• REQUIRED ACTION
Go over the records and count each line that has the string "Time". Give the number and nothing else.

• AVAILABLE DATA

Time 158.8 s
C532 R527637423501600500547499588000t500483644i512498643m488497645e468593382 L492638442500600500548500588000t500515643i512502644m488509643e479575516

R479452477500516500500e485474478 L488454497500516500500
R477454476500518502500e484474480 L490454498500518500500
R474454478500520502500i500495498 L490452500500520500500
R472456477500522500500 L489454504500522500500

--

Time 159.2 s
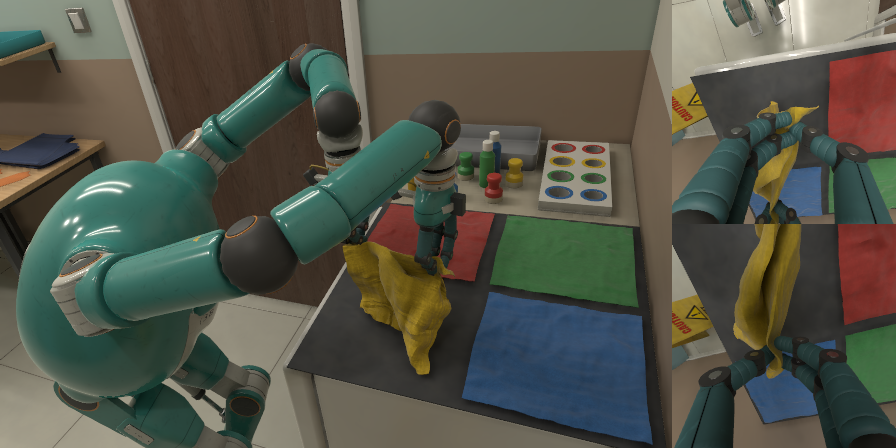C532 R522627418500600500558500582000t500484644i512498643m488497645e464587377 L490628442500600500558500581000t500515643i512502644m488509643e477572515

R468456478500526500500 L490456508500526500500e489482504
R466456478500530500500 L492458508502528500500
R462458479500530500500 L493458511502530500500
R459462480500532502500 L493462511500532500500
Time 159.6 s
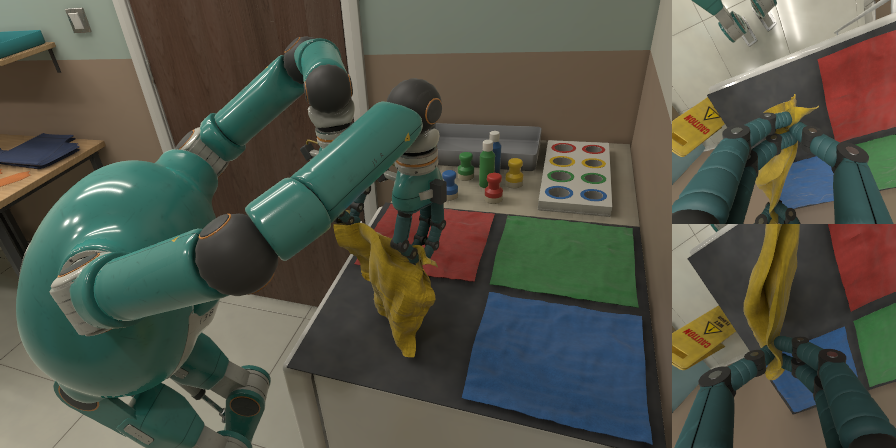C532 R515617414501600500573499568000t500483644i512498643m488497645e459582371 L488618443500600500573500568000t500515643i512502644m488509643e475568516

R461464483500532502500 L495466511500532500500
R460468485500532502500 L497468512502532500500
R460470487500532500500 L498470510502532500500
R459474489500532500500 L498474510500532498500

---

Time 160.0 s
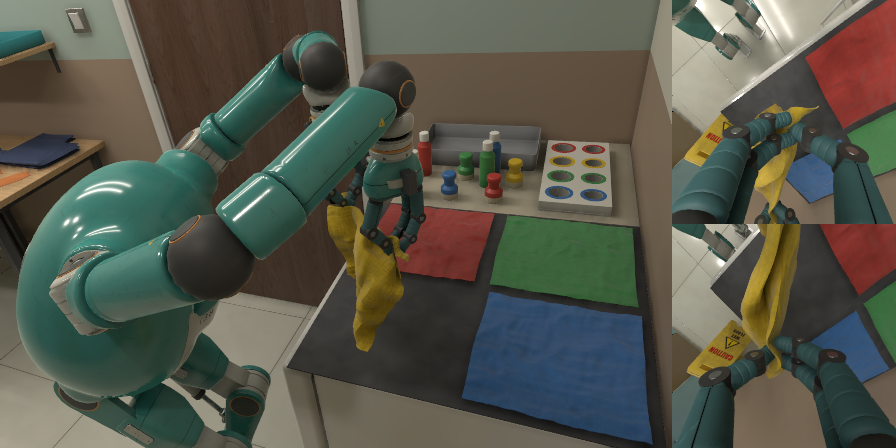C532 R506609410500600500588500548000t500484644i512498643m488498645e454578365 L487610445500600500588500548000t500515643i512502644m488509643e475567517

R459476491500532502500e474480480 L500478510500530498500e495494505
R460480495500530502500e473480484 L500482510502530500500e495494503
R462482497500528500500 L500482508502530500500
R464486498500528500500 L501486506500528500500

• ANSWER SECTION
4